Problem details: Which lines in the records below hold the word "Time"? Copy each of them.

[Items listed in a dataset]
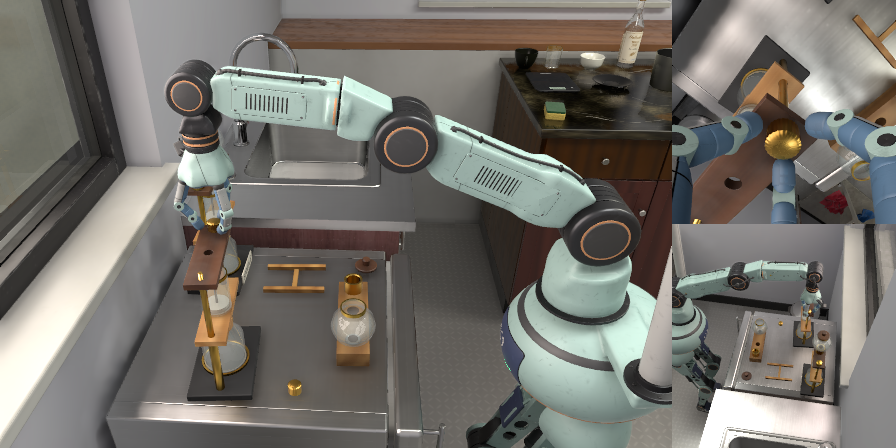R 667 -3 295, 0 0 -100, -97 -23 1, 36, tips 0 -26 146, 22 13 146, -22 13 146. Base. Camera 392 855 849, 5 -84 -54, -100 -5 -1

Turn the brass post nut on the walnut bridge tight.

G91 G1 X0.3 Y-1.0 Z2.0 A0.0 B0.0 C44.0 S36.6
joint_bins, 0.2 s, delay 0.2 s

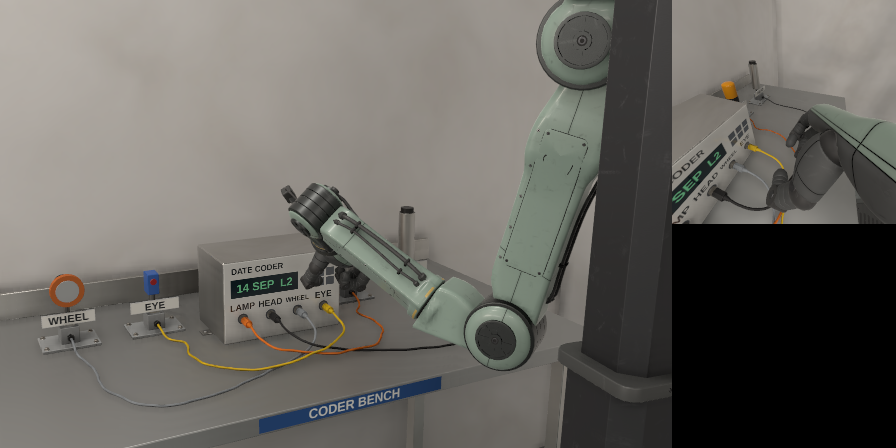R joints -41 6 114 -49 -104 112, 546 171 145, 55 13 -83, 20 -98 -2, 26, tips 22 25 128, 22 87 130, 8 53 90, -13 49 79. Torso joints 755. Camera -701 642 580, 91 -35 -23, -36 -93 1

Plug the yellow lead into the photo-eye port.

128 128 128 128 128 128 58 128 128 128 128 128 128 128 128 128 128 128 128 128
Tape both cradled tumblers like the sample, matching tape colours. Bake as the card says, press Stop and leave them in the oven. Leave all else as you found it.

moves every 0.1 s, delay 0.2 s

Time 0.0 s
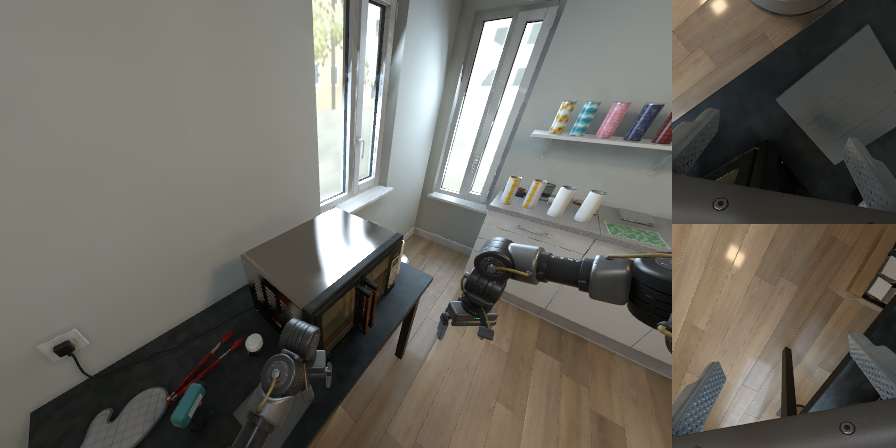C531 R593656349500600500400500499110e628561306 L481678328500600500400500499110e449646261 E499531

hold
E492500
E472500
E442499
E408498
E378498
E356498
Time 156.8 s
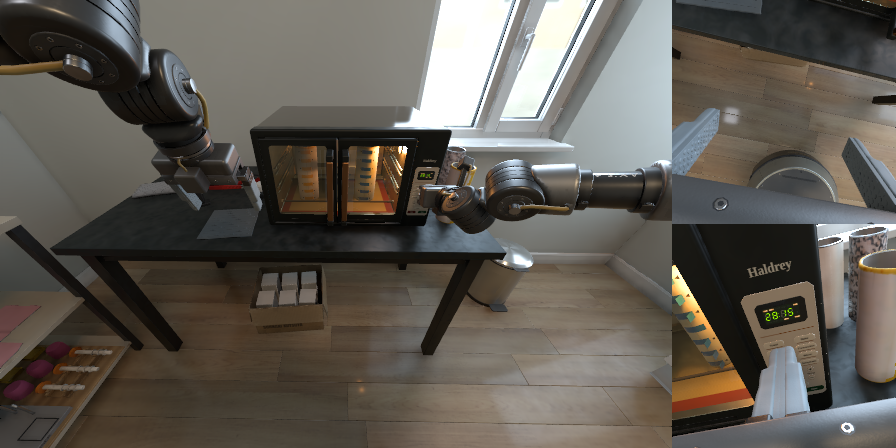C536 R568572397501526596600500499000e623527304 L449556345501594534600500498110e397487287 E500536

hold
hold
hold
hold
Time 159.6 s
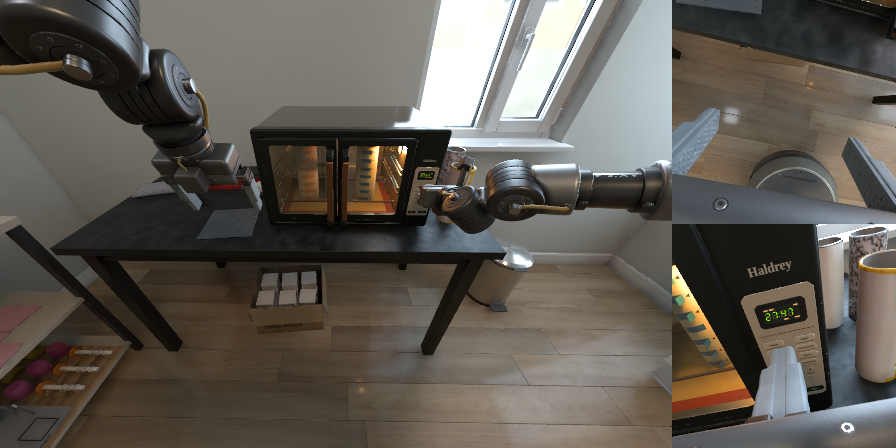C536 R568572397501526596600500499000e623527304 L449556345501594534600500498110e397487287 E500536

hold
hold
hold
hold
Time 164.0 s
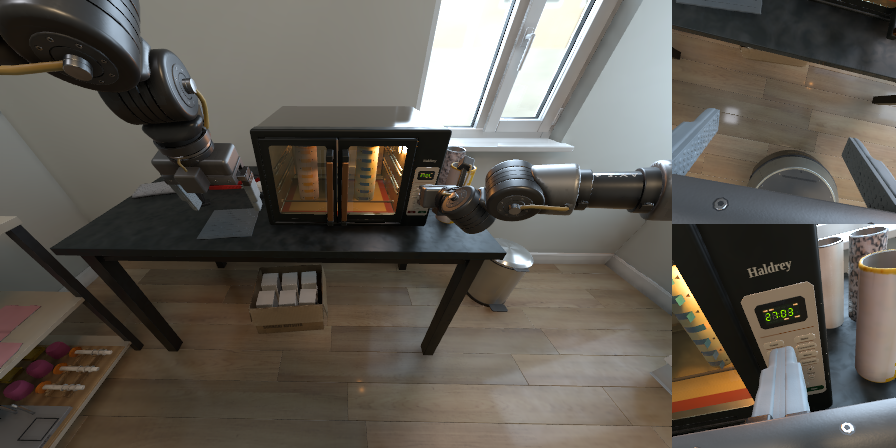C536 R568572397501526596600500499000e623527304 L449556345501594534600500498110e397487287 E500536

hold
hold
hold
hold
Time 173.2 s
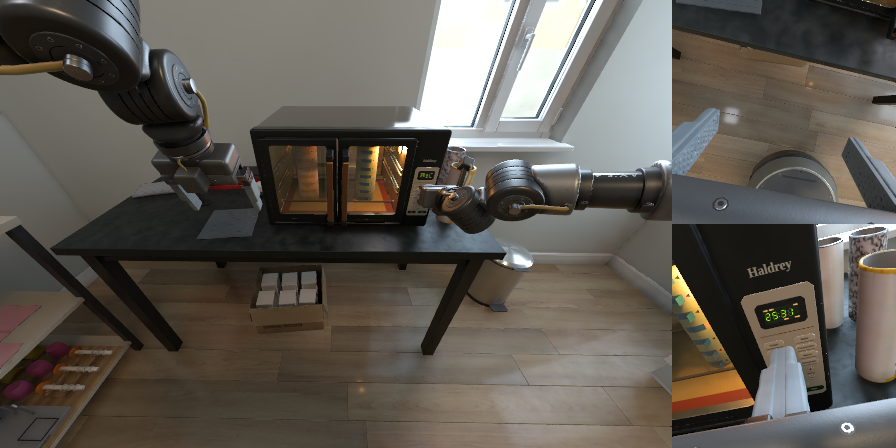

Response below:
Time 0.0 s
Time 156.8 s
Time 159.6 s
Time 164.0 s
Time 173.2 s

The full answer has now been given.